An interesting study examined the presence of bone micro metastases in patients with colorectal cancer who also had liver metastases with RT-PCR for CK20. Out of 44 patients, nine cases showed positive RT-PCR results, which was associated with worse outcomes (18). Assi et al. reported three patients with colorectal cancer and bone/bone marrow involvement at initial presentation. It is worth noting that two of these patients displayed GI symptoms, while the third did not (10). Bone metastasis in Turkish gastric cancer patients has been estimated at about 2%, which was associated with anemia and thrombocytopenia at presentation, with signet-ring cell type being the prominent pathology (19).

Kwon et al. identified 26 patients with gastric cancer who had confirmed bone marrow infiltration. The analysis of the observed indications for bone marrow biopsy revealed that thrombocytopenia (26.9%) was the most prevalent finding. Following this, bicytopenia was identified as the next most common condition, occurring in 19.2% of cases. In the supportive care group, the median overall survival was recorded at 11 days; in contrast, the palliative chemotherapy group demonstrated a better median overall survival of 121 days. While the overall survival outcomes are unfavorable, these patients still gain benefits from chemotherapy treatment (20).

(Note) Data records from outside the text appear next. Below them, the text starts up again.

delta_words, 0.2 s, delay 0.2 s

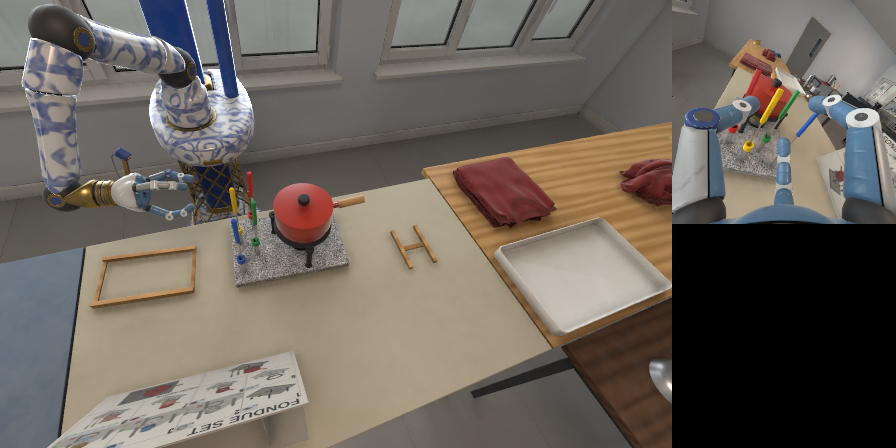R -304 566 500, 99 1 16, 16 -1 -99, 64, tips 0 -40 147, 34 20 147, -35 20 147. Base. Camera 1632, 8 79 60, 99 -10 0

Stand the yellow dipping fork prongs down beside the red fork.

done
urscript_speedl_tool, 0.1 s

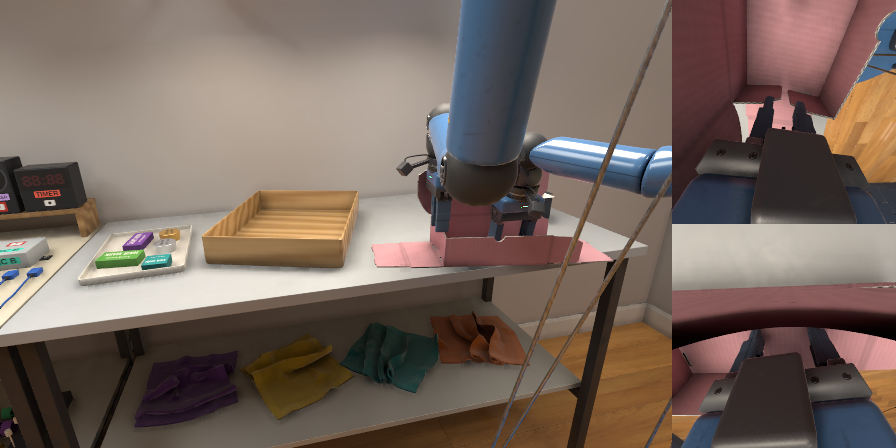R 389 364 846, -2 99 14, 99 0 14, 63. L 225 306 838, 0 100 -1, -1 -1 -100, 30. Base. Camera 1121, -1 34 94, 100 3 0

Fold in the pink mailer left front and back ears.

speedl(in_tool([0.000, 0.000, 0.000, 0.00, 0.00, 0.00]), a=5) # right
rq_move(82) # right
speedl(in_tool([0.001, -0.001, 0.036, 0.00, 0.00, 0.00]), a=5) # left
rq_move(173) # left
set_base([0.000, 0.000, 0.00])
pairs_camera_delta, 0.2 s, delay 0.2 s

Bicytopenia is an uncommon initial presentation of GI cancers. It is more frequently associated with hematologic disorders; however, GI malignancies can also present with this hematological abnormality, primarily through mechanisms like bone marrow infiltration, nutritional deficiencies (e.g., vitamin B12 or folate), or chronic disease anemia (21, 22). Early identification and management of GI malignancies presenting with bicytopenia are essential for improving patient prognosis and ensuring optimal therapeutic outcomes.